El campo presenta buen estado, parece limpio y en condiciones óptimas. Pero claro, no es un hogar. Distintas organizaciones, como la Cruz Roja suiza, han donado material y la comida, al menos, está garantizada. “Lo que queremos es volver a nuestra tierra”, repite una y otra vez Traoré mientras damos una vuelta por el asentamiento. Y pienso en esta imagen de malienses desplazados de sus casas por otros malienses y por gentes venidas de otros países (muchos de los yijadistas que hoy ocupan el norte proceden de Argelia, Mauritania, Níger, Nigeria o incluso Pakistán y Somalia). Y ya llevan cuatro meses así.

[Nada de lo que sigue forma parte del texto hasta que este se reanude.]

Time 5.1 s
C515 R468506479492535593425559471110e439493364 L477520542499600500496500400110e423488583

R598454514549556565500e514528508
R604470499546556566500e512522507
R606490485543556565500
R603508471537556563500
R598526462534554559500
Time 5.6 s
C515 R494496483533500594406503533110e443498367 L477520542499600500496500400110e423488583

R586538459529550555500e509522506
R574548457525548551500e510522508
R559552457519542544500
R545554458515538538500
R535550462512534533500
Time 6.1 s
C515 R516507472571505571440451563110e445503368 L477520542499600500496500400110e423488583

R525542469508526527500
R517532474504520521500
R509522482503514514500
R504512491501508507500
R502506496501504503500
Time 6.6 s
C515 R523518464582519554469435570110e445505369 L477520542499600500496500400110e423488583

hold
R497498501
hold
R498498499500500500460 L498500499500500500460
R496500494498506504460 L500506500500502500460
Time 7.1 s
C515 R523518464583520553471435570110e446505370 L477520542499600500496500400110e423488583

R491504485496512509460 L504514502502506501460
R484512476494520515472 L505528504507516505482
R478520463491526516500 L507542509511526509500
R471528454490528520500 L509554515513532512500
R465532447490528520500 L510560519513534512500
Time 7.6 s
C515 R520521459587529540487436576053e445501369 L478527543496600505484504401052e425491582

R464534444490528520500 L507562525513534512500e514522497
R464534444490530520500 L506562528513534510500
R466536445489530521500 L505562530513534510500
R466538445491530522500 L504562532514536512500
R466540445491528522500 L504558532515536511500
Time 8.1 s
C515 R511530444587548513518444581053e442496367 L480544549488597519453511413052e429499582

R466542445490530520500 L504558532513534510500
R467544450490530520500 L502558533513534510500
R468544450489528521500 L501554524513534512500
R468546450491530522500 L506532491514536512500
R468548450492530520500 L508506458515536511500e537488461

Desplazados en el campo de Sevaré
Cae la noche. A lo lejos, los relámpagos incesantes de una tormenta dan la impresión de que Dios intenta encender un neón que no acaba de arrancar, como en esos tugurios africanos donde se vende alcohol al amparo de una luz mortecina. Y el presagio, como siempre, se convierte en agua. Llueve a cántaros y yo regreso a Bamako. Viajo solo en un autobús de línea y me siento al lado de un joven songhay de Tombuctú llamado Ousmane que va hasta Bobo Dioulasso (Burkina Faso) a terminar sus estudios de Económicas. “De mi ciudad se han ido todos. El problema es que los que un día son del MNLA (rebeldes tuareg), mañana son de Ansar Dine y pasado mañana de Muyao. Nunca sabes”, asegura.
Mopti se aleja y la conversación con Ousmane coge otros derroteros. Atrás quedan cuatro días en un lugar plagado de miradas de desconfianza, de susurros al oído, de gente que te recibe con kalashnikov al hombro, de paseos entre el barro, el ruido y la gente, de miedo al que pasa, de miedo al que mira y de miedo al que escucha. Y pienso que ojalá que la próxima vez que vuelva a Mopti me haya podido desembarazar de esa pesada carga. Y que el bar Bozo sobre el río Níger esté lleno de guiris y que las pinazas no den abasto a llevar turistas hasta Tombuctú.